Questi strumenti non sostituiscono il colloquio o l’esperienza dell’HR, ma li potenziano. Permettono di:
- Misurare le competenze soft: Valutano lo stile di leadership, la modalità di comunicazione, la gestione della pressione e l’orientamento al risultato.
- Confrontare il candidato con il ruolo ideale: È possibile creare un profilo del manager ideale per quella specifica funzione e vedere il “gap” tra il candidato e le aspettative.
- Avviare una conversazione basata sui dati: Invece di dire “secondo me, questa persona non è adatta”, si può dire “i dati mostrano che potrebbe avere difficoltà nella gestione dei conflitti”.
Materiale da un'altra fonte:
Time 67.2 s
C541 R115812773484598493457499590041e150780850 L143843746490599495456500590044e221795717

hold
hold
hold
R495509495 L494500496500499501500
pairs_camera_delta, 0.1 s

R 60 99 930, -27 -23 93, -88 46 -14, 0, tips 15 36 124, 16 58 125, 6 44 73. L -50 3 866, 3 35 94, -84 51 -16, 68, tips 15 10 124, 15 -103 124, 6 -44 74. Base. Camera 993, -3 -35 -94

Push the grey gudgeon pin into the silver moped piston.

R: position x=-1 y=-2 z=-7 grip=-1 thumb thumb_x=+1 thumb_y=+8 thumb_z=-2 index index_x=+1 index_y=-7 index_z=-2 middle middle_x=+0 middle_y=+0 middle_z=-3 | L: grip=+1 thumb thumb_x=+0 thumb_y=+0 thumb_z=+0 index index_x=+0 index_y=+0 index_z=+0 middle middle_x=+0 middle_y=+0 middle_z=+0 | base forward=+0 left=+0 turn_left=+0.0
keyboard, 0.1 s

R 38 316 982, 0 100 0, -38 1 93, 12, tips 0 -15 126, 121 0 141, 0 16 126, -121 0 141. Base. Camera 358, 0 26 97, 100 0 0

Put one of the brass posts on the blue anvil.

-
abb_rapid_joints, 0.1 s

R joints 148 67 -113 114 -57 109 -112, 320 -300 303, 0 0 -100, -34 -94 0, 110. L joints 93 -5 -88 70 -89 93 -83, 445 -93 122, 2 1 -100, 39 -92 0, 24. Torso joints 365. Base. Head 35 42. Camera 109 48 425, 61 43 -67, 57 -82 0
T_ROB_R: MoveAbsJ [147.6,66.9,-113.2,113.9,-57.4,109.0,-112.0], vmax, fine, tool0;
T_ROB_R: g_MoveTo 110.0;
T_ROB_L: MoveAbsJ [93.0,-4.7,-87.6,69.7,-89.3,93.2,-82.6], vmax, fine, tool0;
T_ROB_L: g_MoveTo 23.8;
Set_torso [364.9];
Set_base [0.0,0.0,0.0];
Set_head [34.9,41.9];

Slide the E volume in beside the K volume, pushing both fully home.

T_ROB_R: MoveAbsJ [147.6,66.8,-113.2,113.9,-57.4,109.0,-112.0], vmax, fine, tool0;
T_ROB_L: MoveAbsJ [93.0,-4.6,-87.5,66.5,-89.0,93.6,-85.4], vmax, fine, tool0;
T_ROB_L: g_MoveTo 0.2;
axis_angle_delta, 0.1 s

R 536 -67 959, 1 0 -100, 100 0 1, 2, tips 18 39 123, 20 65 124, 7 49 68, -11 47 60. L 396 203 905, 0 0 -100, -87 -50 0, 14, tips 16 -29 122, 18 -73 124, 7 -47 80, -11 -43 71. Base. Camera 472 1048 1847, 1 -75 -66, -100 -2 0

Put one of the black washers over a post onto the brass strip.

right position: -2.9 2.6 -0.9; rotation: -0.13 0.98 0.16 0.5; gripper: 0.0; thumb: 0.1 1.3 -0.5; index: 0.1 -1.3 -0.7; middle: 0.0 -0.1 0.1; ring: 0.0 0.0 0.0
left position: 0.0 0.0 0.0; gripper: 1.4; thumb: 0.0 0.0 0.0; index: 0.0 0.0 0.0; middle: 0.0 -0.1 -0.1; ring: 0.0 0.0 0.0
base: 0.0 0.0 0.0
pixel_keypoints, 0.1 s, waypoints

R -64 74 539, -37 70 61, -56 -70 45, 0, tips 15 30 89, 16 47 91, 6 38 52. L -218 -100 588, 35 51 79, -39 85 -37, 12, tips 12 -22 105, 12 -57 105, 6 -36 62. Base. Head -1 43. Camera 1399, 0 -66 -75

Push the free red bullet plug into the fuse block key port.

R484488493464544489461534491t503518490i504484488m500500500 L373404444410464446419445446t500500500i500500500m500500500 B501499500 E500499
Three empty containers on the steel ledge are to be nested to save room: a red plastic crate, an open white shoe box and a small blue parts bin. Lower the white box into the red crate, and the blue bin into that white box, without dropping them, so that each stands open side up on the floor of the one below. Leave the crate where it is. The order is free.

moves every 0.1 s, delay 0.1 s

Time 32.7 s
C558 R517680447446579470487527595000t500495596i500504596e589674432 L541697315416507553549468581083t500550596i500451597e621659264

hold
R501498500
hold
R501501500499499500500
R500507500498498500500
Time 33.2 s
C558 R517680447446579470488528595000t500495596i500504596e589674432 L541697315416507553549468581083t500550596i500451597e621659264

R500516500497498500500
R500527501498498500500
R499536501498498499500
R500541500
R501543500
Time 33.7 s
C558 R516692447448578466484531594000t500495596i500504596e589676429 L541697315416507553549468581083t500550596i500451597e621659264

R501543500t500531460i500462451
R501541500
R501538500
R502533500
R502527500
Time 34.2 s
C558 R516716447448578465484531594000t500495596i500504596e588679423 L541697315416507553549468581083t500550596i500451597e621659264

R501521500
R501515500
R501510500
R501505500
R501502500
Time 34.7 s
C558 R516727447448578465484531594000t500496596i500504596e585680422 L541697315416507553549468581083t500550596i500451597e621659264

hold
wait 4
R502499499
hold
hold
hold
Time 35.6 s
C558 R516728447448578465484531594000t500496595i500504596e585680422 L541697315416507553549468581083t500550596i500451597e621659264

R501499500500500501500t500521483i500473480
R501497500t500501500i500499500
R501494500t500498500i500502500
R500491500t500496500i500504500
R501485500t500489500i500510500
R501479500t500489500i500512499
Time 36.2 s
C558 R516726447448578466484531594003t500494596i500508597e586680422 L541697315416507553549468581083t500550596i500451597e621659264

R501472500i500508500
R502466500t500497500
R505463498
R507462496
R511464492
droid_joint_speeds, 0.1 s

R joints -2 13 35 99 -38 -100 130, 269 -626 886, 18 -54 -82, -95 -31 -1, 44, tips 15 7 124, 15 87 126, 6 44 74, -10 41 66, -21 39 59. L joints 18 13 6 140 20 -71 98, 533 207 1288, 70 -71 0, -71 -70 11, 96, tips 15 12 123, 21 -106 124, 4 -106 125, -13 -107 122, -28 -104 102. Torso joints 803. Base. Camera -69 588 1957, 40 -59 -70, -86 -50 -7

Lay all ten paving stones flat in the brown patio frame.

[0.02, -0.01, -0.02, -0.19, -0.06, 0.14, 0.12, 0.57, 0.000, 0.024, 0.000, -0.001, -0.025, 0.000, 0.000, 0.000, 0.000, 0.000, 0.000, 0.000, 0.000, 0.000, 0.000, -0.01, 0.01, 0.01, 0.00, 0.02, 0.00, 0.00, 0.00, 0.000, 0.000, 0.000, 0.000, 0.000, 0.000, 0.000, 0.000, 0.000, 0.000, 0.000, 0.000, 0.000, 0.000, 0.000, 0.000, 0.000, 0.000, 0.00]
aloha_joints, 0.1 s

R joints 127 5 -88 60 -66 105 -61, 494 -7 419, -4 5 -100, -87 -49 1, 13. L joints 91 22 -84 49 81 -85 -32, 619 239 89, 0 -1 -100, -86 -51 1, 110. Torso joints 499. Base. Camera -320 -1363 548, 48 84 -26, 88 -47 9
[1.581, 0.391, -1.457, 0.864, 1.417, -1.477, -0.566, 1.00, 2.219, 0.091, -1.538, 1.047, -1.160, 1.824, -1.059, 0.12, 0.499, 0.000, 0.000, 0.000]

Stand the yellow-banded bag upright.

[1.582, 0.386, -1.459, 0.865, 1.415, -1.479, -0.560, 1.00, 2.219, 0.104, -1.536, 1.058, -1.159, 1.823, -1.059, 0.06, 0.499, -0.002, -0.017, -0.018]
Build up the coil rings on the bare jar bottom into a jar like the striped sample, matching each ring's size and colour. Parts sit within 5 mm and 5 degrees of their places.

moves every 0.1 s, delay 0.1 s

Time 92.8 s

Come “educare” l’azienda a un nuovo approccio
Introdurre questo metodo richiede un cambio culturale, specialmente in contesti dove la hard skill è sempre stata regina. La strategia più efficace è quella di “educare” i manager di linea coinvolgendoli nel processo. Ecco come:
- Definite insieme il successo: Prima di iniziare la selezione, siediti con il responsabile della funzione e chiedigli: “Oltre alle competenze tecniche, quali 3 comportamenti renderanno la persona scelta un successo in questo ruolo?”.
- Presentate i dati: Quando presenti la rosa finale di candidati, mostra non solo i CV, ma anche i report dell’assessment. Evidenzia come ogni candidato si posiziona rispetto alle competenze comportamentali che avete definito insieme.
- Lascia che scelgano (e impara insieme): Se il manager sceglie comunque il candidato forte tecnicamente ma debole a livello soft, non è una sconfitta. È un’opportunità di apprendimento. Quando, mesi dopo, emergeranno i problemi, potrai tornare da lui e dire: “Ricordi l’analisi che avevamo fatto? Ecco dove si sta manifestando il problema. Lavoriamoci insieme”. Questo approccio, basato sulla collaborazione e sui dati, è il modo più potente per far passare il messaggio.
Domande frequenti (FAQ)
- Un assessment può davvero predire il successo di un manager?
Nessuno strumento ha la sfera di cristallo, ma un assessment validato aumenta drasticamente l’accuratezza della previsione. Riduce i bias e fornisce una base oggettiva per una decisione che altrimenti sarebbe basata solo sull’intuito. - Come convinco un manager di linea, abituato a decidere “di pancia”, a fidarsi di questi strumenti?
Faglielo provare. Offrigli di compilare l’assessment per sé stesso o per un membro del suo team che conosce bene. Quando vedrà l’accuratezza del report e la profondità delle informazioni, la sua percezione cambierà radicalmente.
Smetti di rischiare. Inizia a scegliere con i dati.
Promuovere sulla base delle sole competenze tecniche è una scommessa che la tua azienda non può più permettersi di perdere. È il momento di riequilibrare la bilancia e dare alle soft skills il peso strategico che meritano.